🤖 AI Summary
This work addresses the performance limitations of existing monocular 3D object detection methods in wild scenes, primarily caused by the scarcity of high-quality 3D annotations. To overcome this, the authors propose a 3D scene reconstruction approach based on an analysis-by-synthesis framework, which leverages foundation models to drive an automated annotation pipeline. This pipeline efficiently generates open-vocabulary, large-scale 3D bounding box annotations from single 2D images and constructs the COCO3D benchmark dataset based on MS-COCO. By eliminating reliance on manual labeling or constrained environments, the method breaks through traditional bottlenecks in 3D annotation. The resulting pseudo-labels significantly improve performance across multiple monocular 3D detection benchmarks and surpass existing automatic annotation techniques in quality, demonstrating strong scalability and effectiveness for open-world 3D recognition.
📝 Abstract
Detecting objects in 3D space from monocular input is crucial for applications ranging from robotics to scene understanding.
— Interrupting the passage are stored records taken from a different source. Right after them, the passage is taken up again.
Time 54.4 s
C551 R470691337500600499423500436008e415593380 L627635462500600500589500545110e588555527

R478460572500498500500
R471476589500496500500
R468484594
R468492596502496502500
Despite advanced performance in the indoor and autonomous driving domains, existing monocular 3D detection models struggle with in-the-wild images due to the lack of 3D in-the-wild datasets and the challenges of 3D annotation. We introduce LabelAny3D, an \emph{analysis-by-synthesis} framework that reconstructs holistic 3D scenes from 2D images to efficiently produce high-quality 3D bounding box annotations. Built on this pipeline, we present COCO3D, a new benchmark for open-vocabulary monocular 3D detection, derived from the MS-COCO dataset and covering a wide range of object categories absent from existing 3D datasets. Experiments show that annotations generated by LabelAny3D improve monocular 3D detection performance across multiple benchmarks, outperforming prior auto-labeling approaches in quality. These results demonstrate the promise of foundation-model-driven annotation for scaling up 3D recognition in realistic, open-world settings.